X (Twitter) has a new idea to make money: resell unused nicknames


For years, X (Twitter) has been thinking about how to free up neglected identifiers on its platform. Recent indications show that the social network will accompany this plan with a business model, to earn money in the process.

What to do with unused pseudonyms on X (formerly Twitter)? Should we release them after a while, if the people who previously reserved them no longer return to the social network? The question is not new: other services have already considered the question and decided. This is the case of Instagram, Yahoo, Blizzard (for WoW) and Microsoft’s Xbox Live.

Elon Musk’s property is also looking into it. However, according to information from Forbes, relayed in its November 3 edition, the option chosen by the platform is unusual. There is indeed a plan to release identifiers abandoned for some time, but this is coupled with an auction system.

The American magazine says it obtained emails demonstrating X’s efforts to monetize inactive identifiers — those that appear after the at sign on a profile page, for example. @numeramaor in the link that leads to the page: https://twitter.com/Numerama. It is this character string that is concerned by this project.

Details still vague

The outlines of this new policy are still unclear, but it is reported that potential buyers have been approached, on the condition of paying a minimum of $50,000 (around 46,500 euros) to initiate a purchase process. We do not know whether this is a systematically imposed entry ticket and, if so, whether it remains at this amount permanently.
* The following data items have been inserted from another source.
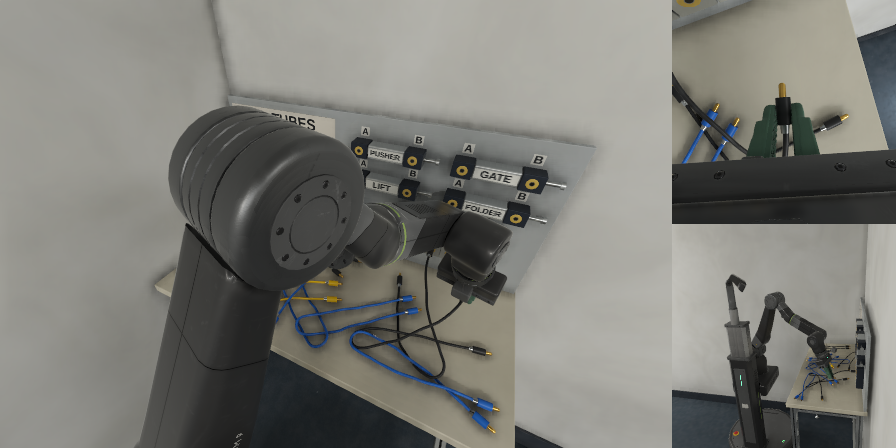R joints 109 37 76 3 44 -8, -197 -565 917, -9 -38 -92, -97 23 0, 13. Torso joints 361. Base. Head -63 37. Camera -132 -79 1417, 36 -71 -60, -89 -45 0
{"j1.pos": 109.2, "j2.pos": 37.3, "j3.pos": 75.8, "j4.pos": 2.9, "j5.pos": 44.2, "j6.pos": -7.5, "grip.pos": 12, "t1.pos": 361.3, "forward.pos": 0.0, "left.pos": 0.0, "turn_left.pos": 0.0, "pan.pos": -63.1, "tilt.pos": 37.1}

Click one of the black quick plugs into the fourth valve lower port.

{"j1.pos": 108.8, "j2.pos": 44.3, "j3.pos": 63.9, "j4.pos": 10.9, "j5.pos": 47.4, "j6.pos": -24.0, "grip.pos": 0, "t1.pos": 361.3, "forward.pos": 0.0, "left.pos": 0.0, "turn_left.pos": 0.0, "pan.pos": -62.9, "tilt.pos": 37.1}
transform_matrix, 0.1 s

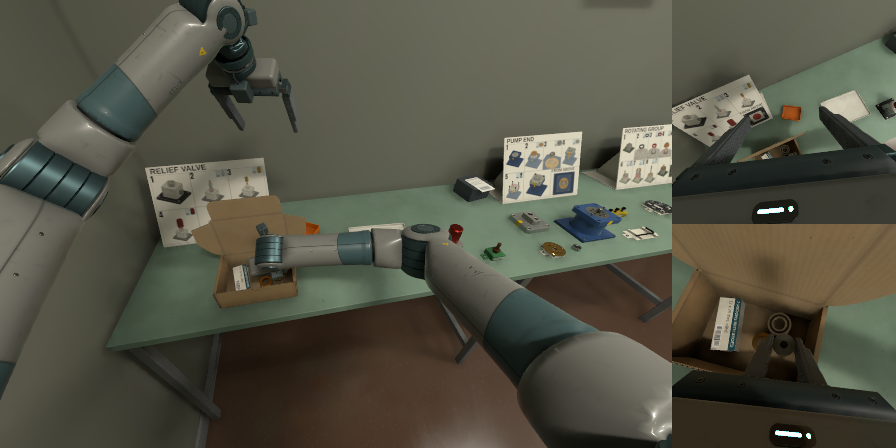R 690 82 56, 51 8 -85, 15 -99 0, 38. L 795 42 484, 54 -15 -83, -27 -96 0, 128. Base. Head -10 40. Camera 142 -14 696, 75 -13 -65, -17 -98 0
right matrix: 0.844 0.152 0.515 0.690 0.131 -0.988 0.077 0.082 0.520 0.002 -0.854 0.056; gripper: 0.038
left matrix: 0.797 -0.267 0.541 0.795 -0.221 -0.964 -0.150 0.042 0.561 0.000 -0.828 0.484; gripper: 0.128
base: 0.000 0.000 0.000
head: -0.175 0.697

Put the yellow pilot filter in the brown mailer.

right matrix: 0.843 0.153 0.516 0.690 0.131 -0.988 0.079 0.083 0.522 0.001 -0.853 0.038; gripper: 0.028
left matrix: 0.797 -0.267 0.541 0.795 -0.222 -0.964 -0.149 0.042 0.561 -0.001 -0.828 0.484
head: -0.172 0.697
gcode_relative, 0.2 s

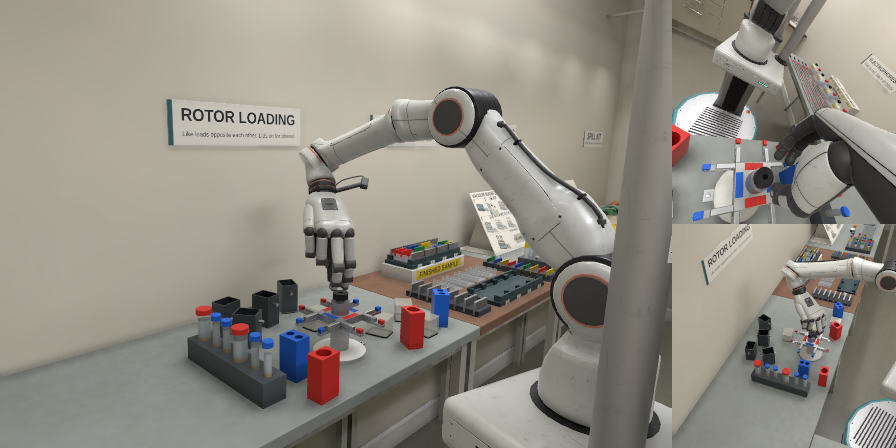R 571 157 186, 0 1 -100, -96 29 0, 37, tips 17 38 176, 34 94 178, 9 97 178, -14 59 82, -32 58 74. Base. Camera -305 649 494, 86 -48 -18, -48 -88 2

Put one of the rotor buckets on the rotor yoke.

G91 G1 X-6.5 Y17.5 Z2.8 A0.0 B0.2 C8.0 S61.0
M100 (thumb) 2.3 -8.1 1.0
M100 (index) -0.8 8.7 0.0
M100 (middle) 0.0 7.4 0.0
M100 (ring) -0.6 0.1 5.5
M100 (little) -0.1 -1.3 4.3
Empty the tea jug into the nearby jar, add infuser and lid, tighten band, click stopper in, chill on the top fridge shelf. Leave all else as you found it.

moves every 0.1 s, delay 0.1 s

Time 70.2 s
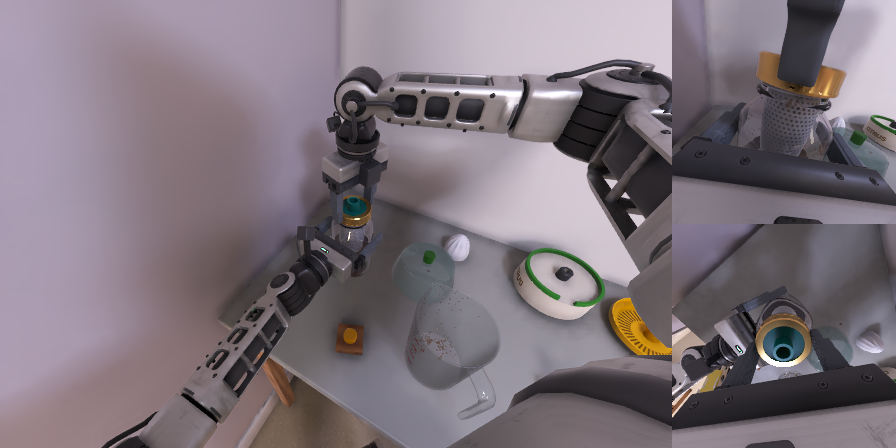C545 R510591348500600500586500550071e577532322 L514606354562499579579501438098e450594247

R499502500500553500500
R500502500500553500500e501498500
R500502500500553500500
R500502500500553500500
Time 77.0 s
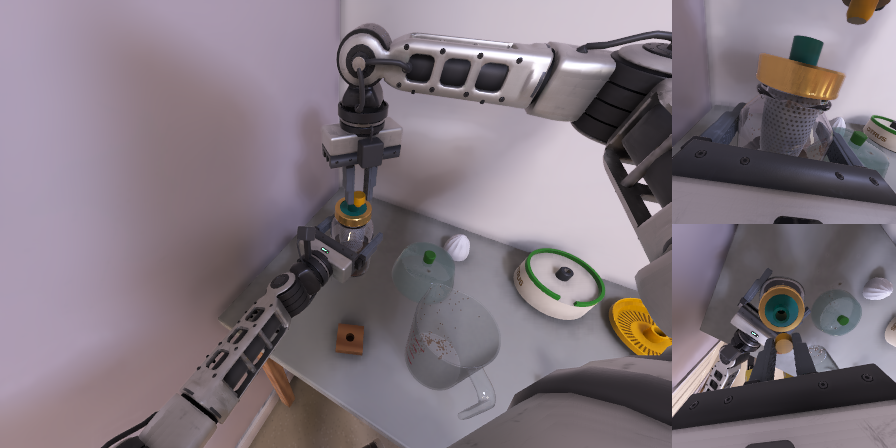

A login release does not involve transferring ownership of an account to a third party. Everyone keeps control of their own. On the other hand, the person who used for example @telpseudo, but who abandoned Twitter, would instead see a new identifier, for example x1234567899876. A third party could then use @telpseudo on their own account.

twitter x
Source: Adrian Vidal

If auctions are considered, it is plausible that certain identifiers will be the subject of bitter battles – to the great satisfaction of X, who will thus be able to have a new source of financing, albeit relatively random. Public interest in changing identifiers over time is difficult to gauge: after the initial euphoria, transactions could then fall.

The success of the operation will also depend on the existence of a participatory amount and its cost: $50,000 is an extremely high barrier, which will put many Internet users on the sidelines. If this amount is variable, the factors which will have an influence remain to be known: is it, for example, the notoriety of the account using the pseudonym about to be released?

The “relaunch” of abandoned Twitter pseudonyms is in any case an old subject on the platform. The social network was already talking about it in 2019. At the end of December 2022, Elon Musk did it again, affirming that this plan concerned 1.5 billion names. In May 2023, the owner of X spoke about it again indirectly, when there was talk of purging abandoned accounts.